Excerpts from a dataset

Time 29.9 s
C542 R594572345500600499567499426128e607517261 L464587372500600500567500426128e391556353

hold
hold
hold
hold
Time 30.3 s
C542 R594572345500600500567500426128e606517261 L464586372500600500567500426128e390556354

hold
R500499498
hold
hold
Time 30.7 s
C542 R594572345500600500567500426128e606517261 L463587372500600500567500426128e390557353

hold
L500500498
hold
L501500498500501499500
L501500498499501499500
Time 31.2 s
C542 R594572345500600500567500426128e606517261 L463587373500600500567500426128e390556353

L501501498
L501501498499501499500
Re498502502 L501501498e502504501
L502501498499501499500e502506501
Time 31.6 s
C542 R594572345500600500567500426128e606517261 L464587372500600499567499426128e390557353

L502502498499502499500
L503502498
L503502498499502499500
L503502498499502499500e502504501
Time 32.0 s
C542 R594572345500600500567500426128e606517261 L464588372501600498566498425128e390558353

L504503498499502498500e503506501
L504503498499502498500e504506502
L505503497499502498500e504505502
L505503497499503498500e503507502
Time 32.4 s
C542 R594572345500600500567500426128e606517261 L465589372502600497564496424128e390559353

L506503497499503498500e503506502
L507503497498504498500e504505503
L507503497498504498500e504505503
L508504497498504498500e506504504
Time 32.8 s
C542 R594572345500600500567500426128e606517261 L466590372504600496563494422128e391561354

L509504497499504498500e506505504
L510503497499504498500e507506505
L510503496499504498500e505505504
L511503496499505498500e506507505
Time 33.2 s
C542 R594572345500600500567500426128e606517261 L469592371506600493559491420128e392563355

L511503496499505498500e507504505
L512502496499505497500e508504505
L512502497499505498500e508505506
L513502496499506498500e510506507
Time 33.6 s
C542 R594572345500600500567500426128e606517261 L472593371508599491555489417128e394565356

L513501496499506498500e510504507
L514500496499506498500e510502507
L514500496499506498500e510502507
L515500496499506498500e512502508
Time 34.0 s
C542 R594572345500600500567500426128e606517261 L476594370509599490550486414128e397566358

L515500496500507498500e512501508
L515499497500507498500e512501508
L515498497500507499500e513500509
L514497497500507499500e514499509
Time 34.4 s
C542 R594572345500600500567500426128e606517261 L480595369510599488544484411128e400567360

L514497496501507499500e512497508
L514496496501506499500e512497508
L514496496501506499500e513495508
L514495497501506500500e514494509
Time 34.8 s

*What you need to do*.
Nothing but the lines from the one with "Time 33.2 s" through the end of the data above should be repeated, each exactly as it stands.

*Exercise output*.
Time 33.2 s
C542 R594572345500600500567500426128e606517261 L469592371506600493559491420128e392563355

L511503496499505498500e507504505
L512502496499505497500e508504505
L512502497499505498500e508505506
L513502496499506498500e510506507
Time 33.6 s
C542 R594572345500600500567500426128e606517261 L472593371508599491555489417128e394565356

L513501496499506498500e510504507
L514500496499506498500e510502507
L514500496499506498500e510502507
L515500496499506498500e512502508
Time 34.0 s
C542 R594572345500600500567500426128e606517261 L476594370509599490550486414128e397566358

L515500496500507498500e512501508
L515499497500507498500e512501508
L515498497500507499500e513500509
L514497497500507499500e514499509
Time 34.4 s
C542 R594572345500600500567500426128e606517261 L480595369510599488544484411128e400567360

L514497496501507499500e512497508
L514496496501506499500e512497508
L514496496501506499500e513495508
L514495497501506500500e514494509
Time 34.8 s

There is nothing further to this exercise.